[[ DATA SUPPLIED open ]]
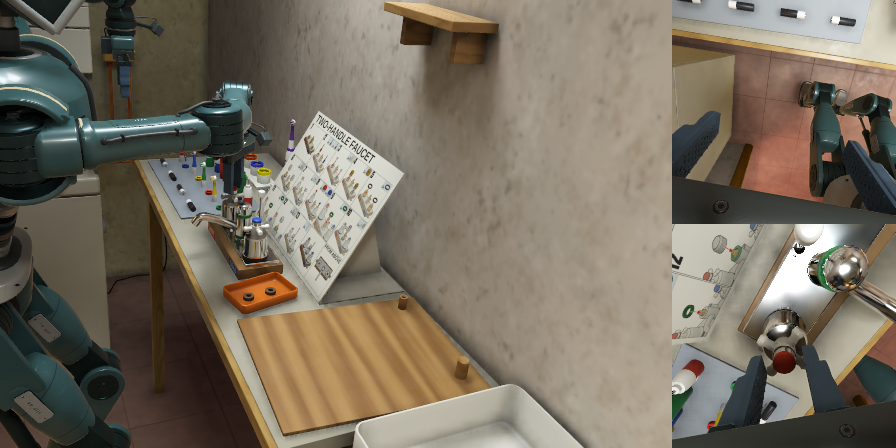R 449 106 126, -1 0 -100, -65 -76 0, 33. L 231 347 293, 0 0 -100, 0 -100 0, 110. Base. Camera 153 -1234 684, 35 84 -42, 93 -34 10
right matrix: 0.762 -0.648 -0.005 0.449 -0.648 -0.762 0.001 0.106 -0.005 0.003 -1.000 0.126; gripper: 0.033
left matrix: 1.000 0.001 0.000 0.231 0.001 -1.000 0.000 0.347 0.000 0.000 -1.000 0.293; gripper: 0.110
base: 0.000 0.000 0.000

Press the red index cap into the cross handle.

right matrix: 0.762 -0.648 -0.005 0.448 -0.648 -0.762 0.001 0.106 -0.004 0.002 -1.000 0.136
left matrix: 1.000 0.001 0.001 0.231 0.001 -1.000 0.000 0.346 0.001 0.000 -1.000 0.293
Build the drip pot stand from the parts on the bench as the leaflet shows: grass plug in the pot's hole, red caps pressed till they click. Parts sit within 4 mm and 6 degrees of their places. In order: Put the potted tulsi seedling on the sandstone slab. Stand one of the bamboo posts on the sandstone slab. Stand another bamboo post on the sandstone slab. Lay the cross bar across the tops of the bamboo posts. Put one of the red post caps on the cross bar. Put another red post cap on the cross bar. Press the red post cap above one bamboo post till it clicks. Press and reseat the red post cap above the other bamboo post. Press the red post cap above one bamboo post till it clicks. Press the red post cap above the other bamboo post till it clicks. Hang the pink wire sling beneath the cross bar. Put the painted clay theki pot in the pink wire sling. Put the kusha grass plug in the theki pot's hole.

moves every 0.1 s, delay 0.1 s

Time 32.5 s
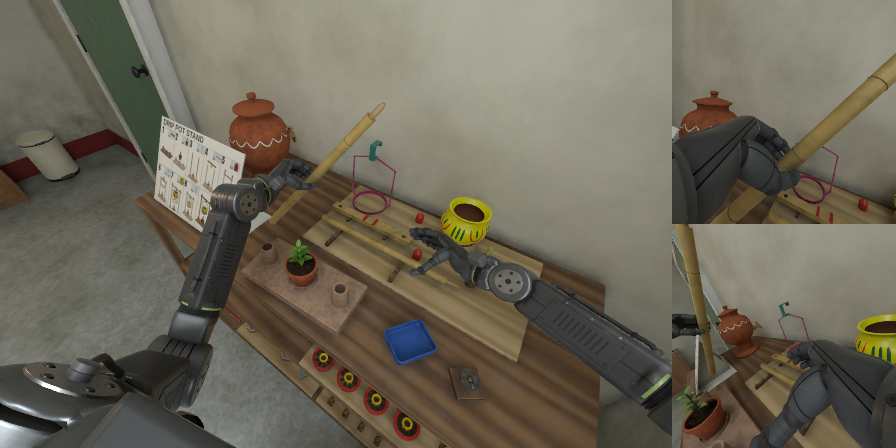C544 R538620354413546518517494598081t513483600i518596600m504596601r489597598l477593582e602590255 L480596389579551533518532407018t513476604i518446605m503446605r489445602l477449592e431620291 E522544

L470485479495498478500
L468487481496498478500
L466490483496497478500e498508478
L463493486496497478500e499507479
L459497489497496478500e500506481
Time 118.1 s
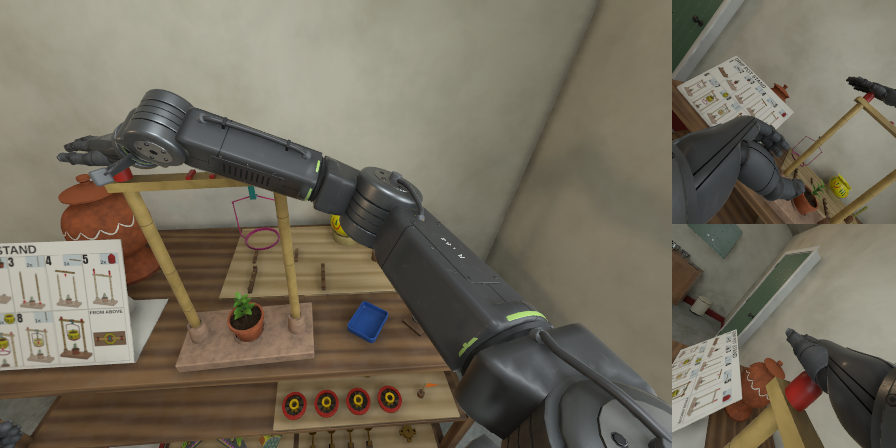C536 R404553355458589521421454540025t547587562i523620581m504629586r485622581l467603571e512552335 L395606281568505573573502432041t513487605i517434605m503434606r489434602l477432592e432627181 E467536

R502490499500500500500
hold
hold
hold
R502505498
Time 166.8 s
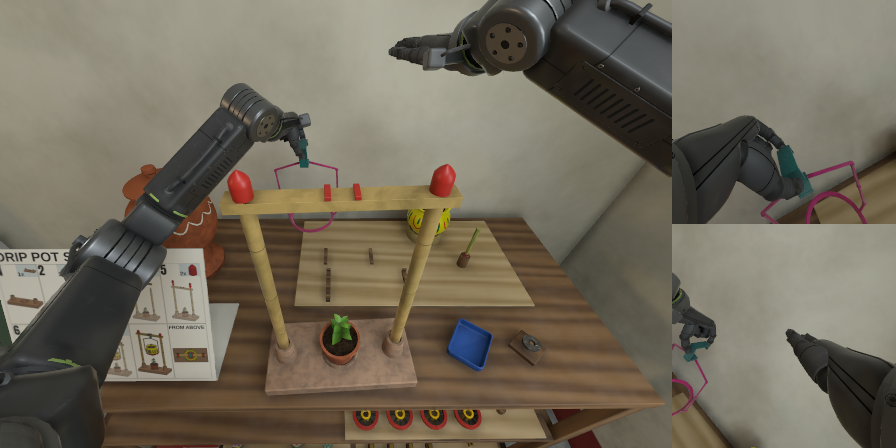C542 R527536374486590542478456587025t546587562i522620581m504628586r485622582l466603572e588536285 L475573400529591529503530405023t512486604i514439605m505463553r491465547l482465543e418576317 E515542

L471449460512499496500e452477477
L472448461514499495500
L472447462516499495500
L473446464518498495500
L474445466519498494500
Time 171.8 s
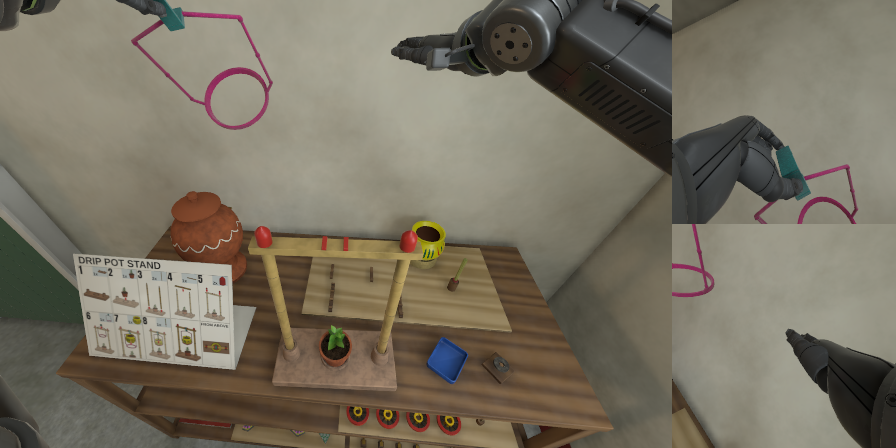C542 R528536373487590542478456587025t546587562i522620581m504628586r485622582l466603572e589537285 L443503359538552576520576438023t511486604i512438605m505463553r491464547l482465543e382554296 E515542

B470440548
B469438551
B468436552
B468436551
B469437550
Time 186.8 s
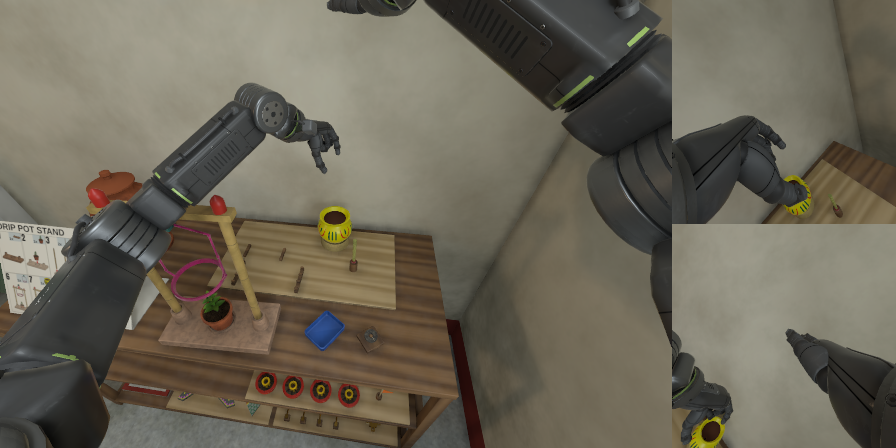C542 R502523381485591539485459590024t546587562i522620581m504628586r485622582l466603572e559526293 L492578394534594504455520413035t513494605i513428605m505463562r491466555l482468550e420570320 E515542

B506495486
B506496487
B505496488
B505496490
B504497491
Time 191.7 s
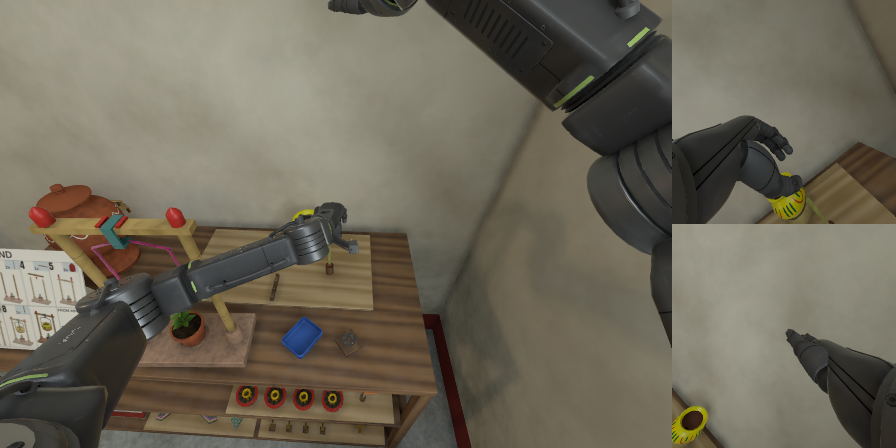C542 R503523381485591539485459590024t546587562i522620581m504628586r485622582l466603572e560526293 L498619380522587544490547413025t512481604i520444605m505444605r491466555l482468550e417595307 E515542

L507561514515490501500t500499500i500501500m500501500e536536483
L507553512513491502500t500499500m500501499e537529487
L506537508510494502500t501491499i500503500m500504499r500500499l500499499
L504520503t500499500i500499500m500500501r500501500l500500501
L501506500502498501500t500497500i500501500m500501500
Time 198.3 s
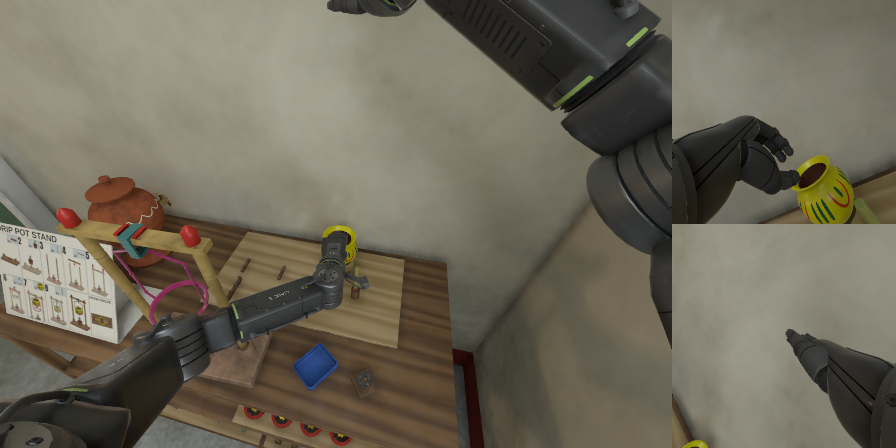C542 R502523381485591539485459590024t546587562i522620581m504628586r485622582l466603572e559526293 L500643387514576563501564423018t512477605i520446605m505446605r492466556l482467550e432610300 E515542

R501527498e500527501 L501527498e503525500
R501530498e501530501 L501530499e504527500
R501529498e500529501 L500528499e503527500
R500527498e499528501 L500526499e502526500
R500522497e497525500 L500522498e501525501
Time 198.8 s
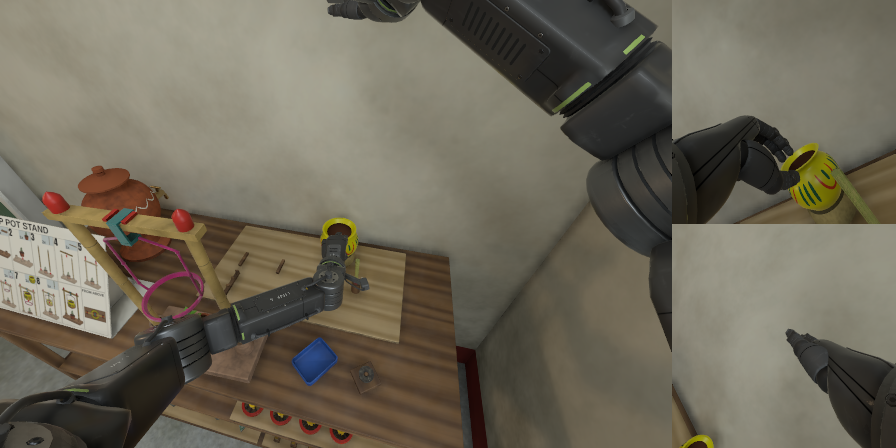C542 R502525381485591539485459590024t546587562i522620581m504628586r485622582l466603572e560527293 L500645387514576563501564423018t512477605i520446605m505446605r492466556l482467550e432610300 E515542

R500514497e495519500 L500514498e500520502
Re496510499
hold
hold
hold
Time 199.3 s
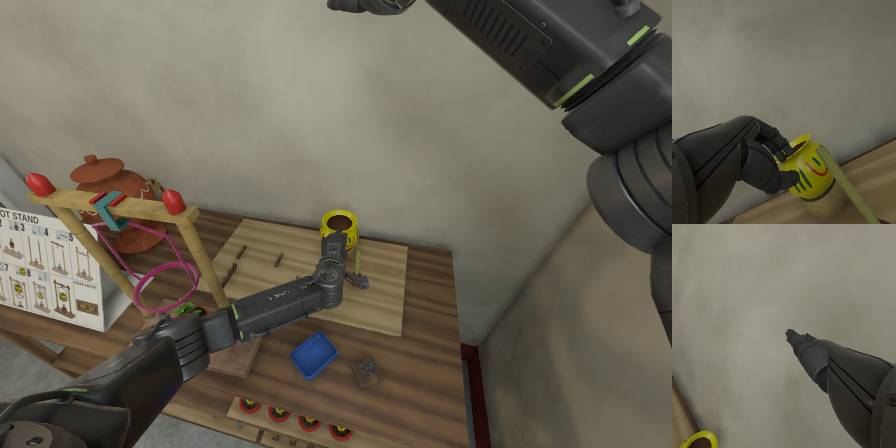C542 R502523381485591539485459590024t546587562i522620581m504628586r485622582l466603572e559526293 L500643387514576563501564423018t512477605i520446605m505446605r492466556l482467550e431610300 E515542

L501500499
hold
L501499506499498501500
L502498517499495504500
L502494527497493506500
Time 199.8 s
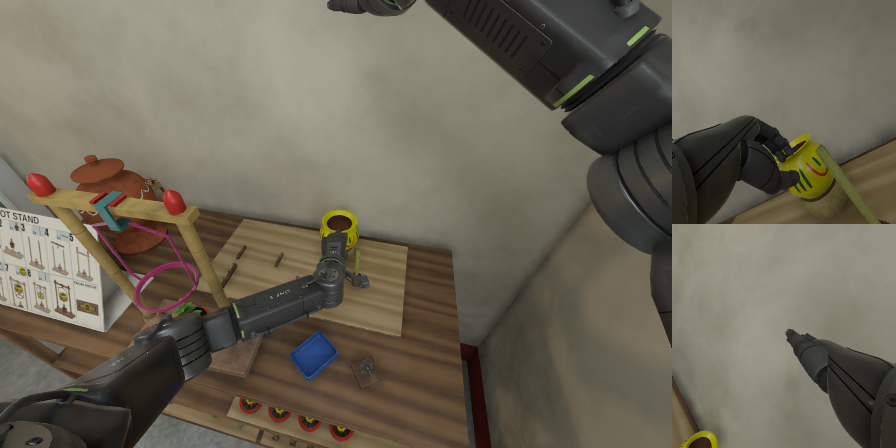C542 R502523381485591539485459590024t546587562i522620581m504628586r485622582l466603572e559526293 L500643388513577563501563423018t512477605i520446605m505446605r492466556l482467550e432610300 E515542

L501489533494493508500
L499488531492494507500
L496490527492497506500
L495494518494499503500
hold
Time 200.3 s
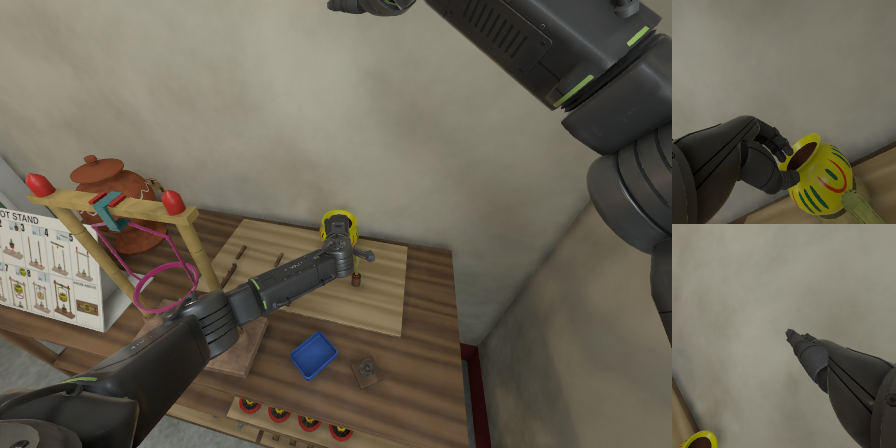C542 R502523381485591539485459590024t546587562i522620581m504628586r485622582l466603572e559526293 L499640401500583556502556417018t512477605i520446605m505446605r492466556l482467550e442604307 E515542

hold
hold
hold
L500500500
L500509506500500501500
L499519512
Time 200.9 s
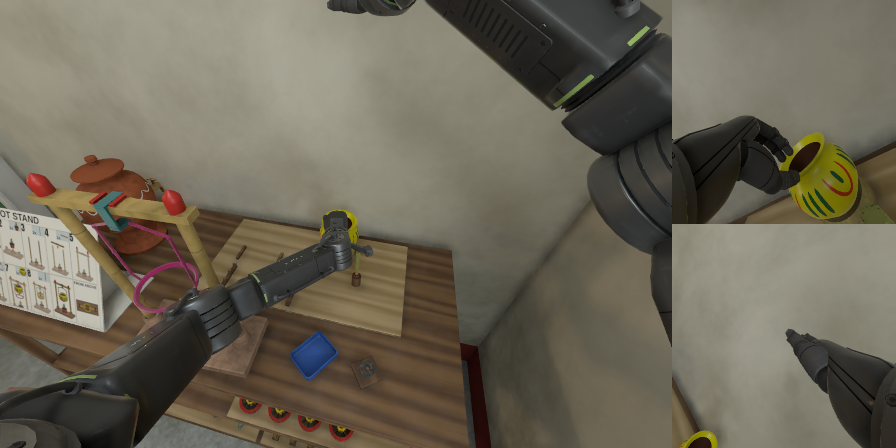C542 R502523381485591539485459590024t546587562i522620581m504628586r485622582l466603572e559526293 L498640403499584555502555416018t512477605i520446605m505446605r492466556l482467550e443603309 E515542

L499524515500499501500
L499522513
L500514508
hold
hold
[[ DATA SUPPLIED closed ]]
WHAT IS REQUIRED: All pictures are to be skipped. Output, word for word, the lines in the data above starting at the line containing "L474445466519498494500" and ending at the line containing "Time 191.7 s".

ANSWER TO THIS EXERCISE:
L474445466519498494500
Time 171.8 s
C542 R528536373487590542478456587025t546587562i522620581m504628586r485622582l466603572e589537285 L443503359538552576520576438023t511486604i512438605m505463553r491464547l482465543e382554296 E515542

B470440548
B469438551
B468436552
B468436551
B469437550
Time 186.8 s
C542 R502523381485591539485459590024t546587562i522620581m504628586r485622582l466603572e559526293 L492578394534594504455520413035t513494605i513428605m505463562r491466555l482468550e420570320 E515542

B506495486
B506496487
B505496488
B505496490
B504497491
Time 191.7 s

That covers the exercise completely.